Personal information
- Full name: Graeme Garry Shinnie
- Date of birth: 4 August 1991 (age 34)
- Place of birth: Aberdeen, Scotland
- Height: 1.75 m (5 ft 9 in)
- Positions: Defensive midfielder; left-back;

Team information
- Current team: Inverness Caledonian Thistle

Youth career
- 2008–2010: Inverness Caledonian Thistle

Senior career*
- Years: Team / Apps / (Gls)
- 2009–2015: Inverness Caledonian Thistle / 156 / (6)
- 2010: → Forres Mechanics (loan)
- 2015–2019: Aberdeen / 144 / (8)
- 2019–2022: Derby County / 85 / (6)
- 2022–2023: Wigan Athletic / 29 / (0)
- 2023: → Aberdeen (loan) / 13 / (2)
- 2023–2026: Aberdeen / 105 / (2)
- 2026–: Inverness Caledonian Thistle / 0 / (0)

International career^{‡}
- 2012: Scotland U21 / 2 / (0)
- 2018–2019: Scotland / 6 / (0)

= Graeme Shinnie =

Scottish footballer (born 1991)

Graeme Garry Shinnie (born 4 August 1991) is a Scottish professional footballer who plays as a defensive midfielder or left back for Scottish Championship side, Inverness Caledonian Thistle.

He has previously played for Aberdeen, Forres Mechanics, Derby County and Wigan Athletic. Shinnie made six full international appearances for Scotland between May 2018 and March 2019.

== Career ==
=== Inverness Caledonian Thistle ===
Shinnie started his career playing for Dyce Boys Club, a boy's club in Aberdeen, alongside brother Andrew. He joined Inverness Caledonian Thistle in July 2009, at the age of 17. He made his senior debut for them in the Scottish League Cup on 1 August 2009, before making his League debut on 26 September 2009.

Shinnie went on loan to Forres Mechanics in the Scottish Highland Football League in February 2010. His loan spell was extended until the end of the season. Shinnie was offered a contract extension by Inverness on 30 November 2010, agreeing a 3-year deal on 13 December 2010. He suffered an intestinal problem that stopped him from playing between January and August 2011.

In the 2011–12 season, Graeme's brother Andrew joined Inverness on a free transfer from Rangers. Shinnie scored his first goal of his Inverness career on 27 August 2011 in a 2–1 win over Kilmarnock and after the match, manager Terry Butcher expressed delight for Shinnie on his first goal. Following a 3–1 loss against Dundee United on 17 September 2011, captain Richie Foran spoken out about Shinnie, stating he was worthy of pass marks. After two-months spell out for the side, Shinnie made his return in a 2–1 loss against Rangers on 17 December 2011. Despite the performance, Butcher praised the returning Shinnie and Lee Cox. In December 2012, Shinnie signed a new contract extension, keeping him until 2015, having vowed to remain at the club.
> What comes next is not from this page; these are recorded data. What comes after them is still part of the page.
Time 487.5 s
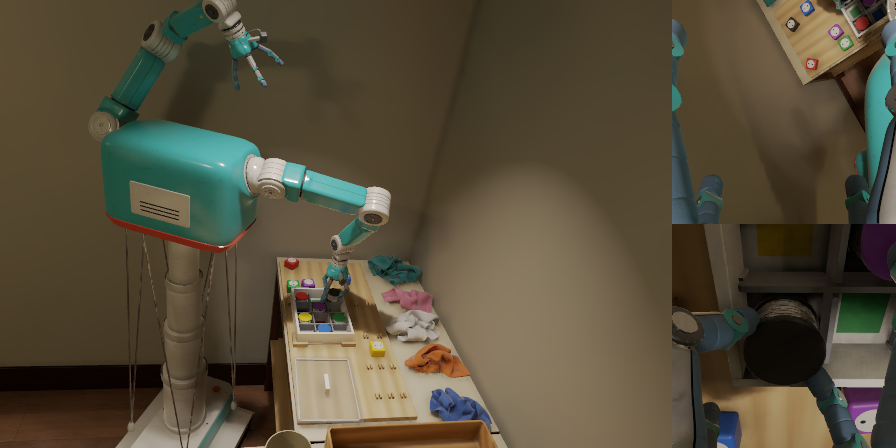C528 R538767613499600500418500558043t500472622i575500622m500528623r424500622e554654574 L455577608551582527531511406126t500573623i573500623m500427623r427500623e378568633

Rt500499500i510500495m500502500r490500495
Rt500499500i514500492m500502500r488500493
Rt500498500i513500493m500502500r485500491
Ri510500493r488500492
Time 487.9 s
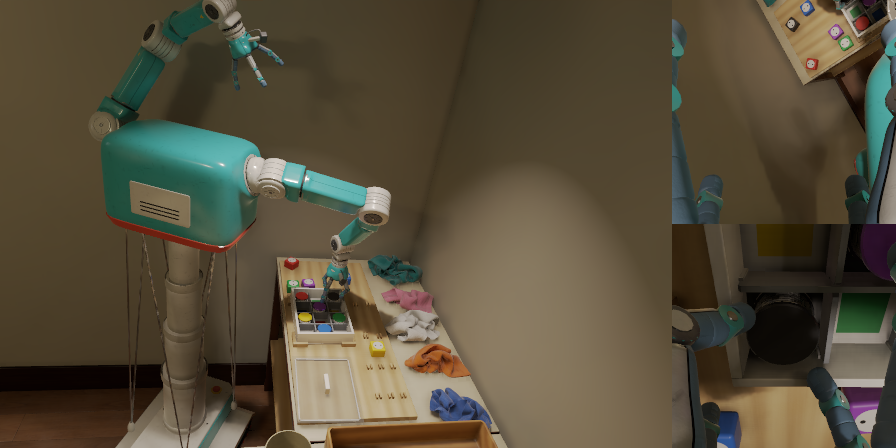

In the 2014 Scottish League Cup Final, Shinnie played throughout the match until it went to a penalty shoot-out, won by opponents Aberdeen. He was selected in the 2013–14 Premiership PFA Scotland Team of the Year. In April 2015, Shinnie helped Inverness to reach the Scottish Cup Final; Caley went on to win the trophy, beating Falkirk 2–1 on 30 May 2015, with Shinnie lifting the trophy as captain in his last game for the club.

=== Aberdeen ===
In January 2015 it was announced that Shinnie had signed a three-year contract with Aberdeen, despite interest from Football League Championship clubs, and would join the club when the summer transfer window opened in June 2015. He made his competitive debut for Aberdeen on 2 July 2015, against FK Shkëndija in the first qualifying round of the Europa League. He scored his first goal for Aberdeen on 9 August 2015, in a 2–0 league win against Kilmarnock.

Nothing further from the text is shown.